I am by training a wet-lab scientist; my degrees were in molecular genetics, and I'm now doing my PhD in immunology. I've always had a keen interest in bioinformatics, and always tried to do as much as I can, but I've not been formally trained (and I've never claimed to be the most natural mathmatician/statistician).

Accordingly, whenever I'm trying to do some new bit of coding or analysis, I usually like to look around in manuals, papers, blogs and forums to see what and how people are doing things, and see if I can prevent some arduous wheel-reinventing.

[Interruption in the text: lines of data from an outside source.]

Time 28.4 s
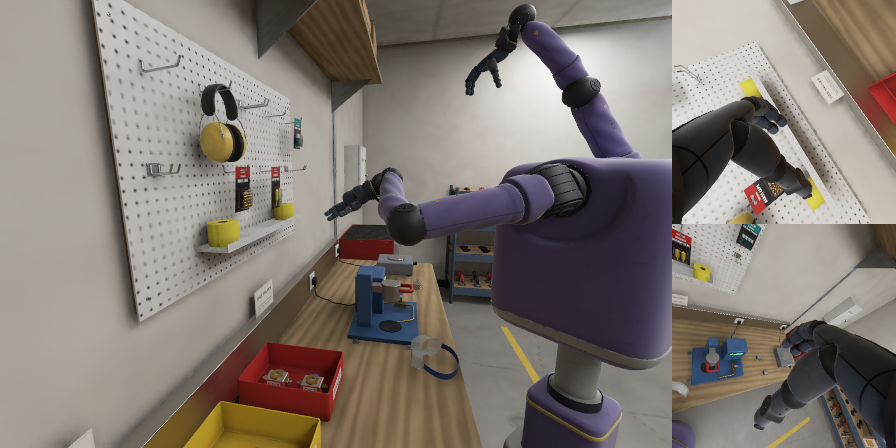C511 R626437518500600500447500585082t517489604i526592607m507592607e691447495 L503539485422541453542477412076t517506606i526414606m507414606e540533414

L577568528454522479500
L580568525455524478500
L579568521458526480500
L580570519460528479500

I've also noticed that a lot of the time some little snippet of info or code that would have proved very useful to me is omitted by more practised programmers, to whom it would have been so obvious it goes unsaid or forgotten.

In that vein, I plan to post some of the bioinformatic tricks and codes I find and use as I go, in the hopes that I can pay it forward to others who find myself in my position, that is (usually), knowing exactly what I want to do, just not knowing off-hand the names of the functions to do it.

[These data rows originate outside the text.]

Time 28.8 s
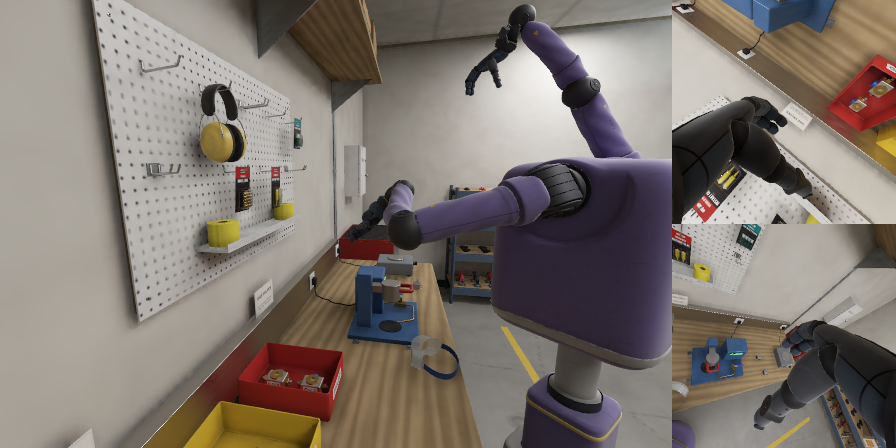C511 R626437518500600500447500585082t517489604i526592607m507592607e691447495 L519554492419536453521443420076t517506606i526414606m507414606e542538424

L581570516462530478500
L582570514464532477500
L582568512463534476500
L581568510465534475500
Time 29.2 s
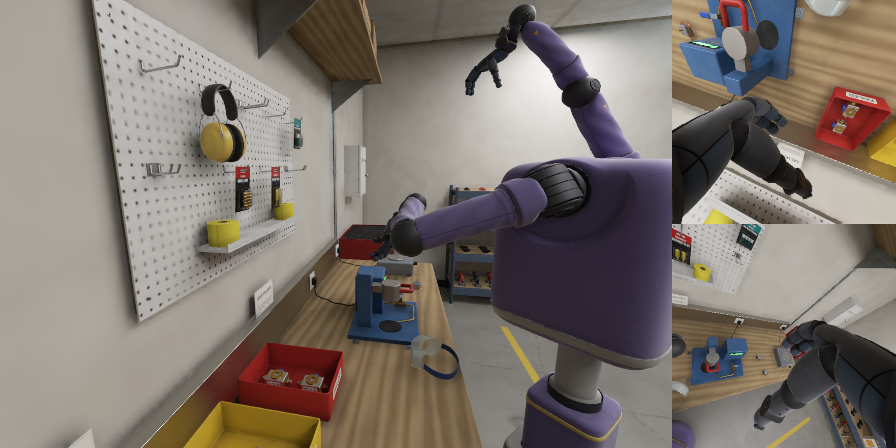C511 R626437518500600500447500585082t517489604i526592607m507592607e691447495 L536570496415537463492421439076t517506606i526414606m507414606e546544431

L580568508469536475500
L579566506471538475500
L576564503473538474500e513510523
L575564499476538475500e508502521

So, kicking off, here's something that I've been meaning to code for a little while; a way to generate random biological sequences (be they protein or nucleic acid sequences), written in Python, based on this biostars post.

This example produces random peptide sequences. For my current purposes, I also wanted these peptides to be of variable length, around a given normal distribution (that I'd measured empirically from the data set I was making these random sequences to act as a control for).

Note that I also wanted to plot the distribution of the newly created peptides; if you didn't want that functionality you can just delete every line with a "# plot" comment.

import random
import matplotlib.pyplot as plt # plot

def random_AA_seq(length):
    return ''.join(random.choice('ACDEFGHIKLMNPQRSTVWY') for i in range(length))

list_size = 3000

lengths = []

for j in range(list_size):

    a = int(random.normalvariate(17, 2))
    lengths.append(a)  # plot
    print random_AA_seq(a)

plt.hist(lengths, bins=14) # plot
plt.show() # plot

You can adjust the distribution of lengths by changing the values fed to normalvariate; the former is the mean, the latter the standard deviation (I deduced the values of 17 and 2 here from the sample I was trying to match).

Then of course these is easily adapted to DNA or RNA by swapping 'ACDEFGHIKLMNPQRSTVWY' for 'ACGT' or 'ACGU'.

Also, thanks go to David Craft, whose blog post on Syntax Highlighter came in useful in this post!